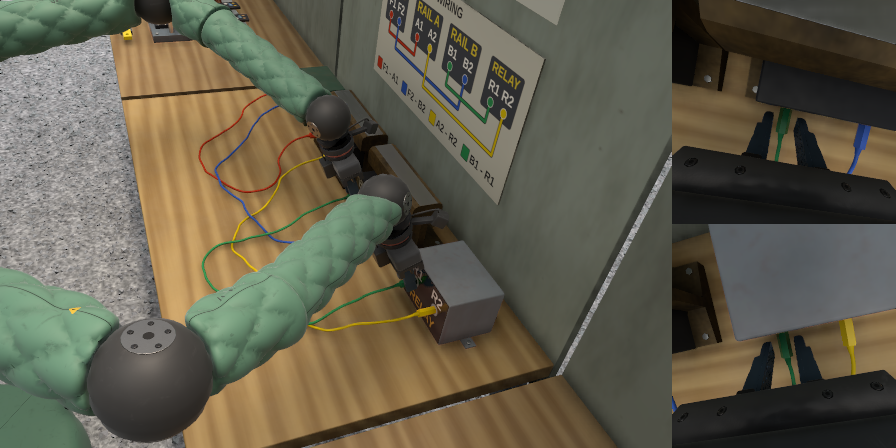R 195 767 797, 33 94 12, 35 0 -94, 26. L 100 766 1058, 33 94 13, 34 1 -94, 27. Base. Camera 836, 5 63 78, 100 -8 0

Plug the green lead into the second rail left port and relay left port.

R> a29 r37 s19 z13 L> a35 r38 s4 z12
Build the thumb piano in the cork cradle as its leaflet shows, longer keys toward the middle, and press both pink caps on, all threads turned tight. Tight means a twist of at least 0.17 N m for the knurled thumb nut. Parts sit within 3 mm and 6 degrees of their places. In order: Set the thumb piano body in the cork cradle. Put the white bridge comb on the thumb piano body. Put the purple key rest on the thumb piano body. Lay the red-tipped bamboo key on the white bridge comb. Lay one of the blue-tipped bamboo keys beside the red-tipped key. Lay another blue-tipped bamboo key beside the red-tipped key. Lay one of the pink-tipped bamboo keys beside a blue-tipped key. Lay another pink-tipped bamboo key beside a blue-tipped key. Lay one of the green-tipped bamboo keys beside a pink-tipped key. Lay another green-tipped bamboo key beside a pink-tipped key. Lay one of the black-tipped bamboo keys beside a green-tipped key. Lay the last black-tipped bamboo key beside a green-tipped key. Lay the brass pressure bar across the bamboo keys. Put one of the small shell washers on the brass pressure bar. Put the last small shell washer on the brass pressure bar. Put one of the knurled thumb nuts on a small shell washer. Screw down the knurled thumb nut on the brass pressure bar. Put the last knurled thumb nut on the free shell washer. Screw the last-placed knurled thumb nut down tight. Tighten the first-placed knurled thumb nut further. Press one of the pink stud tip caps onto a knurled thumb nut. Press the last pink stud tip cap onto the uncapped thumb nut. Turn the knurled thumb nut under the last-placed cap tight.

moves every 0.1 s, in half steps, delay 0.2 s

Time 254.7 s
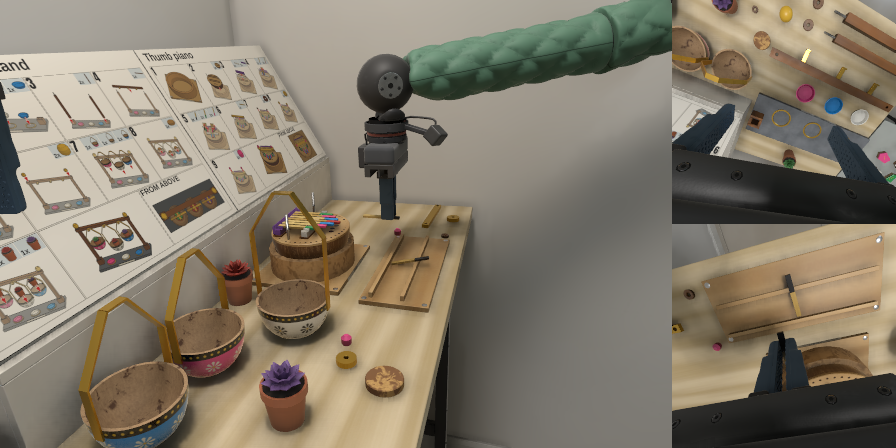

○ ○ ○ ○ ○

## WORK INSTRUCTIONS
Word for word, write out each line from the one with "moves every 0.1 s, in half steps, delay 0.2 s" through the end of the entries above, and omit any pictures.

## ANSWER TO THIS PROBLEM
moves every 0.1 s, in half steps, delay 0.2 s

Time 254.7 s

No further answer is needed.